Sucrose octapropionate is a chemical compound with formula C_{36}H_{54}O_{19} or (C_{3}H_{5}O_{2})_{8}(C_{12}H_{14}O_{3}), an eight-fold ester of sucrose and propionic acid. Its molecule can be described as that of sucrose C_{12}H_{22}O_{11} with its eight hydroxyl groups HO– replaced by propionate groups H_{3}C–CH_{2}–CO_{2}–. It is a crystalline colorless solid. It is also called sucrose octapropanoate or octapropionyl sucrose.

==History==
The preparation of sucrose octapropionate was first described in 1933 by Gerald J. Cox and others.

==Preparation==
The compound can be prepared by the reaction of sucrose with propionic anhydride in the melt state or at room temperature, over several days, in anhydrous pyridine.

==Properties==
Sucrose octapropionate is only slightly soluble in water (less than 0.1 g/L) but is soluble in many common organic solvents such as isopropanol and ethanol, from which it can be crystallized by evaporation of the solvent.

The crystalline form melts at 45.4–45.5 °C into a viscous liquid (47.8 poises at 48.9 °C), that becomes a clear glassy solid on cooling, but easily recrystallizes.

The density of the glassy form is 1.185 kg/L (at 20 °C).

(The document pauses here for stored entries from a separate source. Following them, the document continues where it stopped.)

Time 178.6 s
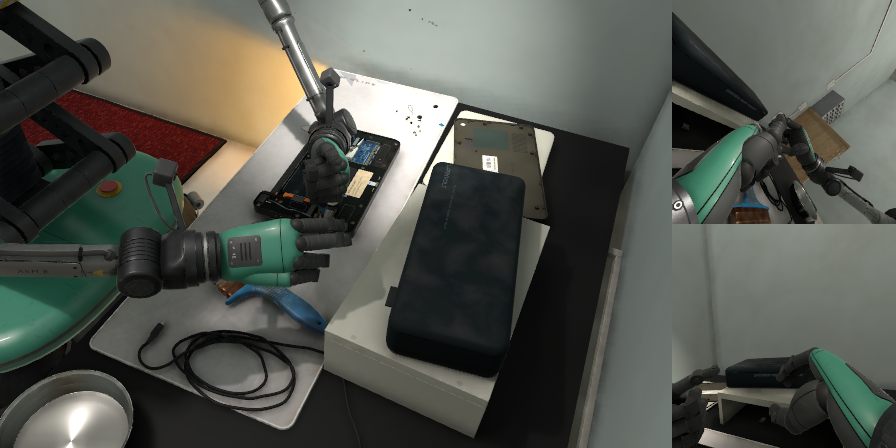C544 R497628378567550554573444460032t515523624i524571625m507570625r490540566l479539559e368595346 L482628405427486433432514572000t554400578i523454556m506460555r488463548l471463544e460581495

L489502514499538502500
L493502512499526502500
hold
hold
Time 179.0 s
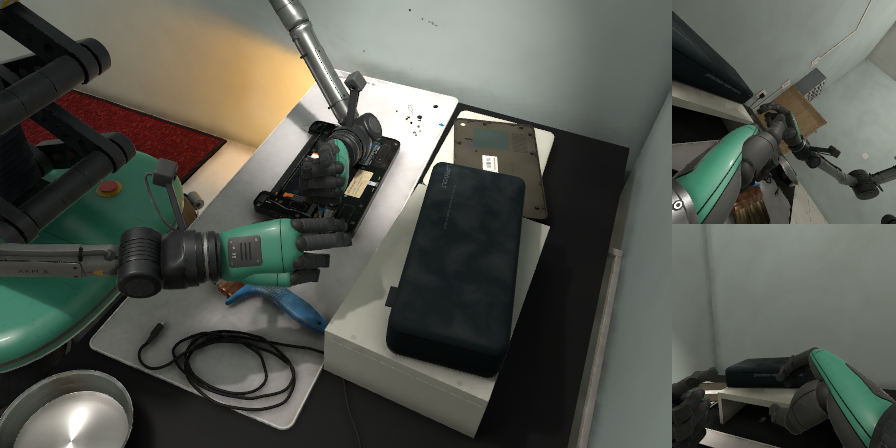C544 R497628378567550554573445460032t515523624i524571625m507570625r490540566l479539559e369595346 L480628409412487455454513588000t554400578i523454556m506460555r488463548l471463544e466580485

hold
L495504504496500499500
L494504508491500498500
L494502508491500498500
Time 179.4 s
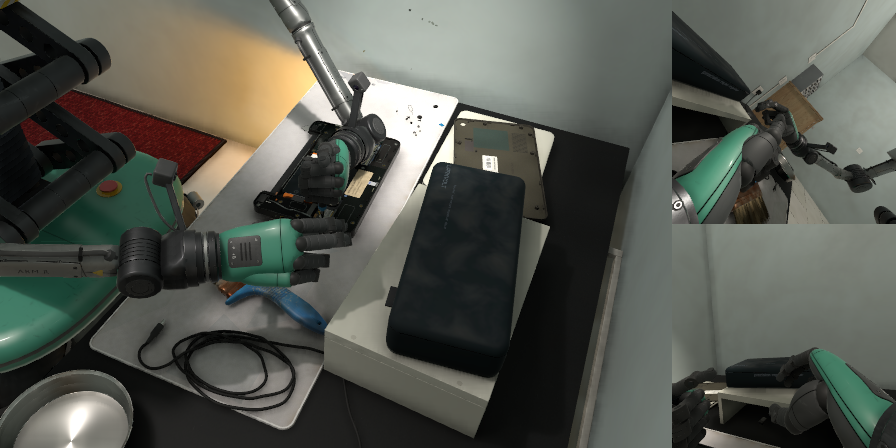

It is an optically active compound with [α]^{20}_{D} +53°.

The compound can be vacuum distilled at 280–290 °C and 0.05 to 0.07 torr.

==Applications==
Distillation of fully esterified propionates has been proposed as a method for the separation and identification of sugars.

While the crystallinity of the pure compound prevents its use as a plasticizer it was found that incompletely esterified variants (with 1 to 2 remaining hydroxyls per molecule) will not crystallize, and therefore can be considered for that application.